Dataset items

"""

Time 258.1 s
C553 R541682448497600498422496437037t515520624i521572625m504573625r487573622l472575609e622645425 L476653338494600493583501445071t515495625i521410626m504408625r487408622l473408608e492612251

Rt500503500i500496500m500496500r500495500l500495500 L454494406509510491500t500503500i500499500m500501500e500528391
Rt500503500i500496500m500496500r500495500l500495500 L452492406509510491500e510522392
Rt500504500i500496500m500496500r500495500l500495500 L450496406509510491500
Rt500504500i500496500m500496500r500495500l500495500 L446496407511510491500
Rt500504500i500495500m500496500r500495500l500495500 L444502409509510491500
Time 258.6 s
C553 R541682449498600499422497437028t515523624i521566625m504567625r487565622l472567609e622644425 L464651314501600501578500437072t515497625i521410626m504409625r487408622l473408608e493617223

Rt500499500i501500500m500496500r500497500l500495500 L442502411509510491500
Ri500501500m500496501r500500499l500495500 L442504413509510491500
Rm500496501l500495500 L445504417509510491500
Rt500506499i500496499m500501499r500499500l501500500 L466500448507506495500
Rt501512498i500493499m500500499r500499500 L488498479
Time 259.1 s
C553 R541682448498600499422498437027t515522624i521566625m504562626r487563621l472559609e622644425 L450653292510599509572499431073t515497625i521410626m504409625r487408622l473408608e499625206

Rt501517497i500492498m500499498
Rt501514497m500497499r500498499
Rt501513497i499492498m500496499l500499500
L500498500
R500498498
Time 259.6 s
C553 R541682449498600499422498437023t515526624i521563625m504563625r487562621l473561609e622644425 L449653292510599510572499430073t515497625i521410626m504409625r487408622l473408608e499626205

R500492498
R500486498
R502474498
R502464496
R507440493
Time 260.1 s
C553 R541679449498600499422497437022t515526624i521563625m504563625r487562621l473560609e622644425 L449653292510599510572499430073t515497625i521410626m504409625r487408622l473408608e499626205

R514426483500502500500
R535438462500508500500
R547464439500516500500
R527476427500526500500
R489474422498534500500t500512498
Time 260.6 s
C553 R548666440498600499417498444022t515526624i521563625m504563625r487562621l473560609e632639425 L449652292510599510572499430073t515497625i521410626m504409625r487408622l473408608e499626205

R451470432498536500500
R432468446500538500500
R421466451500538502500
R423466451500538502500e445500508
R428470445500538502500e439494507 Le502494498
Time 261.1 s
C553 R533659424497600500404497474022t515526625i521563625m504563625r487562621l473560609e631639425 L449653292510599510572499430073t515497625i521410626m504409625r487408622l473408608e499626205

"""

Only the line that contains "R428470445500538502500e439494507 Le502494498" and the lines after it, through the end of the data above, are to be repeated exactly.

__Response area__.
R428470445500538502500e439494507 Le502494498
Time 261.1 s
C553 R533659424497600500404497474022t515526625i521563625m504563625r487562621l473560609e631639425 L449653292510599510572499430073t515497625i521410626m504409625r487408622l473408608e499626205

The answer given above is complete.